Unlike the Hugging Face Model to NPU tutorial which starts from a HuggingFace model ID, this tutorial assumes you already have a .onnx file on disk and want to make it run faster on your target hardware.

The tutorial is split into two sections. Section A walks through the analyze → optimize → re-analyze loop using primitive commands, teaching you how the optimization feedback cycle works. Section B shows how winml build automates that same loop in a single command, optionally targeting NPU with quantization.

Prerequisites¶

Windows 11 24H2 — required for NPU stack support
Python 3.11 and uv installed (pip install uv or follow astral.sh/uv)
winml-cli installed — see Installation
An ONNX model file — this tutorial uses my_model.onnx as a placeholder; substitute your own file

No NPU? Set --device cpu wherever you see --device npu. Every other flag stays the same.

Section A — Primitive commands¶

Working through the primitive commands one at a time reveals how the analyze–optimize feedback cycle works. Each command accepts the output of the previous step as input, and every intermediate artifact is available for inspection.

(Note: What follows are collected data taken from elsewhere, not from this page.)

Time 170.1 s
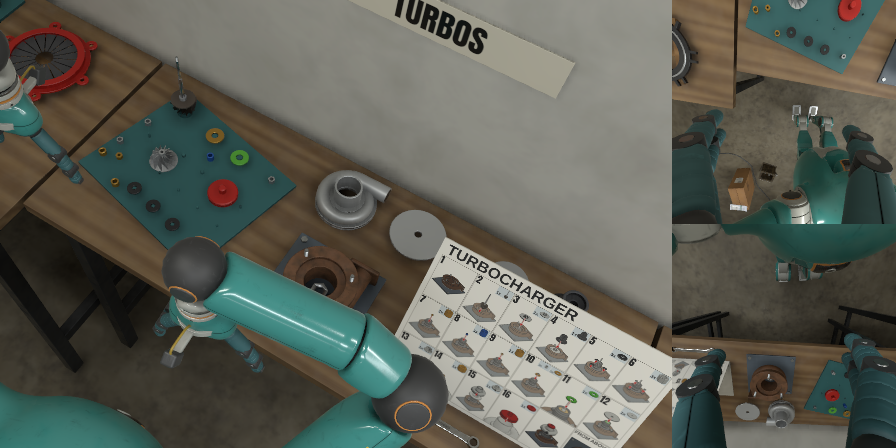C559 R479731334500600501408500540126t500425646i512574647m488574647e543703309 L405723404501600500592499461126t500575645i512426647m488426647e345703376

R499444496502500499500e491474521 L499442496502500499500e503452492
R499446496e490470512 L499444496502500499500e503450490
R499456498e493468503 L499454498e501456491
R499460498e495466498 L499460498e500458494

Step 1: Analyze the original model¶

Before any optimization, run the static analyzer to understand your model's EP compatibility and get optimization recommendations:

uv run winml analyze --model my_model.onnx --optim-config optim_config.json

The analyzer classifies every operator in the graph as supported, partial, unsupported, or unknown for each available EP. It also detects fusible subgraph patterns and writes the recommended optimization flags to optim_config.json.

To target a specific EP:

uv run winml analyze --model my_model.onnx --ep qnn --device npu --optim-config optim_config.json

The output shows per-EP compatibility results:

══════════════════════════════════════════════════════════════════════════
 ANALYSIS SUMMARY
══════════════════════════════════════════════════════════════════════════
   QNNExecutionProvider (NPU): 122/0/0/0
      Ready to deploy

If the analyzer detects fusible patterns (GeLU, LayerNorm, etc.), they will appear in the output and the optim_config.json will contain the recommended fusion settings. If no patterns are detected (as with simple architectures like ResNet), the config will be empty {}.

What we just did

The analyzer performs static analysis — no runtime or hardware required. It tells you two things: (1) can the model run on your target EP at all, and (2) are there graph patterns that the optimizer can fuse to improve performance. The --optim-config flag outputs a JSON file with the exact optimization settings the optimizer needs. S/P/U/Unk = Supported/Partial/Unsupported/Unknown.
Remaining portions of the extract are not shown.